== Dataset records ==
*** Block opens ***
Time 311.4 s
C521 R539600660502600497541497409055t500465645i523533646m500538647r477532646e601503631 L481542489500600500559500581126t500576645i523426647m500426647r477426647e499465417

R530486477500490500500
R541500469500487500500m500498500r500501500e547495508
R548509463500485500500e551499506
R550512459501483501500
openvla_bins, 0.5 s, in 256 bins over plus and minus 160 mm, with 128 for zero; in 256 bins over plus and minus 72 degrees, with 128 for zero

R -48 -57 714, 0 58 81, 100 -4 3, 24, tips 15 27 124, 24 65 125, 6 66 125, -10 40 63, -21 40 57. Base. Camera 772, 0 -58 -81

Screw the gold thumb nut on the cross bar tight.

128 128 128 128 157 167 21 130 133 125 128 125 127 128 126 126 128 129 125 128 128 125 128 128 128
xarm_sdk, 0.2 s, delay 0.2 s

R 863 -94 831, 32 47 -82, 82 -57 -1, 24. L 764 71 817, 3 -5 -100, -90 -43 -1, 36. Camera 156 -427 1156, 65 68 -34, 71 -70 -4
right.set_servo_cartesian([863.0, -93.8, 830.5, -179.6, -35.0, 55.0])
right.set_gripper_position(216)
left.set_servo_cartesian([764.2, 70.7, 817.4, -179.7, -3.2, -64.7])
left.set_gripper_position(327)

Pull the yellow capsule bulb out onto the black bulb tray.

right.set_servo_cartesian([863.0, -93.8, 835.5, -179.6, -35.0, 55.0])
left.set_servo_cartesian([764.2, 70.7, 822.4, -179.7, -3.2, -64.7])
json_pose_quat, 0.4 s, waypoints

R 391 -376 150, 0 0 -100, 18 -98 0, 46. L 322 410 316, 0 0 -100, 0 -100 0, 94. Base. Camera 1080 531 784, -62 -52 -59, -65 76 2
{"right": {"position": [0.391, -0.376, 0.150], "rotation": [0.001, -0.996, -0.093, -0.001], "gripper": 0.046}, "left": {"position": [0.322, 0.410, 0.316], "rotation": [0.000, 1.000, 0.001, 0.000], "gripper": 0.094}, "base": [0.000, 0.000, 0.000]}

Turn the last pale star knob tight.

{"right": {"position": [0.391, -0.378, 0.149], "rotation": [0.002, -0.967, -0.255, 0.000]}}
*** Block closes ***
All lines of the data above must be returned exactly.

Time 311.4 s
C521 R539600660502600497541497409055t500465645i523533646m500538647r477532646e601503631 L481542489500600500559500581126t500576645i523426647m500426647r477426647e499465417

R530486477500490500500
R541500469500487500500m500498500r500501500e547495508
R548509463500485500500e551499506
R550512459501483501500
openvla_bins, 0.5 s, in 256 bins over plus and minus 160 mm, with 128 for zero; in 256 bins over plus and minus 72 degrees, with 128 for zero

R -48 -57 714, 0 58 81, 100 -4 3, 24, tips 15 27 124, 24 65 125, 6 66 125, -10 40 63, -21 40 57. Base. Camera 772, 0 -58 -81

Screw the gold thumb nut on the cross bar tight.

128 128 128 128 157 167 21 130 133 125 128 125 127 128 126 126 128 129 125 128 128 125 128 128 128
xarm_sdk, 0.2 s, delay 0.2 s

R 863 -94 831, 32 47 -82, 82 -57 -1, 24. L 764 71 817, 3 -5 -100, -90 -43 -1, 36. Camera 156 -427 1156, 65 68 -34, 71 -70 -4
right.set_servo_cartesian([863.0, -93.8, 830.5, -179.6, -35.0, 55.0])
right.set_gripper_position(216)
left.set_servo_cartesian([764.2, 70.7, 817.4, -179.7, -3.2, -64.7])
left.set_gripper_position(327)

Pull the yellow capsule bulb out onto the black bulb tray.

right.set_servo_cartesian([863.0, -93.8, 835.5, -179.6, -35.0, 55.0])
left.set_servo_cartesian([764.2, 70.7, 822.4, -179.7, -3.2, -64.7])
json_pose_quat, 0.4 s, waypoints

R 391 -376 150, 0 0 -100, 18 -98 0, 46. L 322 410 316, 0 0 -100, 0 -100 0, 94. Base. Camera 1080 531 784, -62 -52 -59, -65 76 2
{"right": {"position": [0.391, -0.376, 0.150], "rotation": [0.001, -0.996, -0.093, -0.001], "gripper": 0.046}, "left": {"position": [0.322, 0.410, 0.316], "rotation": [0.000, 1.000, 0.001, 0.000], "gripper": 0.094}, "base": [0.000, 0.000, 0.000]}

Turn the last pale star knob tight.

{"right": {"position": [0.391, -0.378, 0.149], "rotation": [0.002, -0.967, -0.255, 0.000]}}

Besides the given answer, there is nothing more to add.